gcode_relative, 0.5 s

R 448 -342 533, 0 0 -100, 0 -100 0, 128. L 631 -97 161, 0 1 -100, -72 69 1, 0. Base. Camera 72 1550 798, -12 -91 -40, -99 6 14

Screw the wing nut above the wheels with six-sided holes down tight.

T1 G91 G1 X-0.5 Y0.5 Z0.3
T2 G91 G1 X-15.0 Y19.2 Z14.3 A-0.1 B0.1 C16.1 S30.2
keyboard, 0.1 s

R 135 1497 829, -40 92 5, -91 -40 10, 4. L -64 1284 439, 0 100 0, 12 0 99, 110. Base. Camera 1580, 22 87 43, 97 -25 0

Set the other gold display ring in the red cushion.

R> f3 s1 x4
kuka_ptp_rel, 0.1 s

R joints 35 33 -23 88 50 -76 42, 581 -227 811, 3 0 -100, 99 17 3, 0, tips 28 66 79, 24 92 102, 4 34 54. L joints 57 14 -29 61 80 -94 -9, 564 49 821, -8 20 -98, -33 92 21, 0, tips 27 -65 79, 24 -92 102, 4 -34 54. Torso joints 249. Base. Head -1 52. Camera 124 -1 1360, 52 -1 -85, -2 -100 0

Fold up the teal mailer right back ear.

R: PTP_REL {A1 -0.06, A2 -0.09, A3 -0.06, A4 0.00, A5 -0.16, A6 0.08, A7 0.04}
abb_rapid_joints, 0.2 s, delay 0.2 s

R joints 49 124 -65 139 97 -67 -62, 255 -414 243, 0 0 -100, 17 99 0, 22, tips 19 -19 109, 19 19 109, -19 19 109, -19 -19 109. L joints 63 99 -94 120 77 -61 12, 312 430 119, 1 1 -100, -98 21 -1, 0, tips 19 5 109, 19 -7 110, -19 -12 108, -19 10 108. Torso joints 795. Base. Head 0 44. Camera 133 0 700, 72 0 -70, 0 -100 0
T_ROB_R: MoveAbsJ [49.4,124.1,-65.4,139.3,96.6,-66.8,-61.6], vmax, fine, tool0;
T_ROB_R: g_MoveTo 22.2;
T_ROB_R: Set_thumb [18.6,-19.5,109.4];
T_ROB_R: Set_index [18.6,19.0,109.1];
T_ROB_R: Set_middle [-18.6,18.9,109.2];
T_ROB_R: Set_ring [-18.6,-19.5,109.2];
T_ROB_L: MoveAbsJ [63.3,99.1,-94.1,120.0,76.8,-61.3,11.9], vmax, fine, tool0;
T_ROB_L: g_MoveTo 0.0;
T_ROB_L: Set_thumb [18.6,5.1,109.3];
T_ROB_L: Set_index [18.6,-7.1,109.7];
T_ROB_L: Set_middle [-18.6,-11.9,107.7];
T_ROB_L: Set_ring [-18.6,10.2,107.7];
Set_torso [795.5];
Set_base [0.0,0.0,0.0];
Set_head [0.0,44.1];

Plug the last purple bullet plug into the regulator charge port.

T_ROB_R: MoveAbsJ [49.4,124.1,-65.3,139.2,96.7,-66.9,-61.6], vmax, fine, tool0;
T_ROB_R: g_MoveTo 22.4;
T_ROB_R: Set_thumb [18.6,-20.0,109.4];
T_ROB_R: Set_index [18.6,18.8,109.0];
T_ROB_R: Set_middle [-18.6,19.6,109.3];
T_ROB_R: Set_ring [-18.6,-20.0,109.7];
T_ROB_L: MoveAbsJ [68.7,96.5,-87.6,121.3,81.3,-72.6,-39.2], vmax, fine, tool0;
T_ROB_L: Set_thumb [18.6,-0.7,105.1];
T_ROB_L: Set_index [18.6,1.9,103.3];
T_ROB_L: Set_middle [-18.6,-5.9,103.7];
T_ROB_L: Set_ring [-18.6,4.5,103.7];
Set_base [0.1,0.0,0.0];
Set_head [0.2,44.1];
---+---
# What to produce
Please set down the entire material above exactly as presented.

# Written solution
gcode_relative, 0.5 s

R 448 -342 533, 0 0 -100, 0 -100 0, 128. L 631 -97 161, 0 1 -100, -72 69 1, 0. Base. Camera 72 1550 798, -12 -91 -40, -99 6 14

Screw the wing nut above the wheels with six-sided holes down tight.

T1 G91 G1 X-0.5 Y0.5 Z0.3
T2 G91 G1 X-15.0 Y19.2 Z14.3 A-0.1 B0.1 C16.1 S30.2
keyboard, 0.1 s

R 135 1497 829, -40 92 5, -91 -40 10, 4. L -64 1284 439, 0 100 0, 12 0 99, 110. Base. Camera 1580, 22 87 43, 97 -25 0

Set the other gold display ring in the red cushion.

R> f3 s1 x4
kuka_ptp_rel, 0.1 s

R joints 35 33 -23 88 50 -76 42, 581 -227 811, 3 0 -100, 99 17 3, 0, tips 28 66 79, 24 92 102, 4 34 54. L joints 57 14 -29 61 80 -94 -9, 564 49 821, -8 20 -98, -33 92 21, 0, tips 27 -65 79, 24 -92 102, 4 -34 54. Torso joints 249. Base. Head -1 52. Camera 124 -1 1360, 52 -1 -85, -2 -100 0

Fold up the teal mailer right back ear.

R: PTP_REL {A1 -0.06, A2 -0.09, A3 -0.06, A4 0.00, A5 -0.16, A6 0.08, A7 0.04}
abb_rapid_joints, 0.2 s, delay 0.2 s

R joints 49 124 -65 139 97 -67 -62, 255 -414 243, 0 0 -100, 17 99 0, 22, tips 19 -19 109, 19 19 109, -19 19 109, -19 -19 109. L joints 63 99 -94 120 77 -61 12, 312 430 119, 1 1 -100, -98 21 -1, 0, tips 19 5 109, 19 -7 110, -19 -12 108, -19 10 108. Torso joints 795. Base. Head 0 44. Camera 133 0 700, 72 0 -70, 0 -100 0
T_ROB_R: MoveAbsJ [49.4,124.1,-65.4,139.3,96.6,-66.8,-61.6], vmax, fine, tool0;
T_ROB_R: g_MoveTo 22.2;
T_ROB_R: Set_thumb [18.6,-19.5,109.4];
T_ROB_R: Set_index [18.6,19.0,109.1];
T_ROB_R: Set_middle [-18.6,18.9,109.2];
T_ROB_R: Set_ring [-18.6,-19.5,109.2];
T_ROB_L: MoveAbsJ [63.3,99.1,-94.1,120.0,76.8,-61.3,11.9], vmax, fine, tool0;
T_ROB_L: g_MoveTo 0.0;
T_ROB_L: Set_thumb [18.6,5.1,109.3];
T_ROB_L: Set_index [18.6,-7.1,109.7];
T_ROB_L: Set_middle [-18.6,-11.9,107.7];
T_ROB_L: Set_ring [-18.6,10.2,107.7];
Set_torso [795.5];
Set_base [0.0,0.0,0.0];
Set_head [0.0,44.1];

Plug the last purple bullet plug into the regulator charge port.

T_ROB_R: MoveAbsJ [49.4,124.1,-65.3,139.2,96.7,-66.9,-61.6], vmax, fine, tool0;
T_ROB_R: g_MoveTo 22.4;
T_ROB_R: Set_thumb [18.6,-20.0,109.4];
T_ROB_R: Set_index [18.6,18.8,109.0];
T_ROB_R: Set_middle [-18.6,19.6,109.3];
T_ROB_R: Set_ring [-18.6,-20.0,109.7];
T_ROB_L: MoveAbsJ [68.7,96.5,-87.6,121.3,81.3,-72.6,-39.2], vmax, fine, tool0;
T_ROB_L: Set_thumb [18.6,-0.7,105.1];
T_ROB_L: Set_index [18.6,1.9,103.3];
T_ROB_L: Set_middle [-18.6,-5.9,103.7];
T_ROB_L: Set_ring [-18.6,4.5,103.7];
Set_base [0.1,0.0,0.0];
Set_head [0.2,44.1];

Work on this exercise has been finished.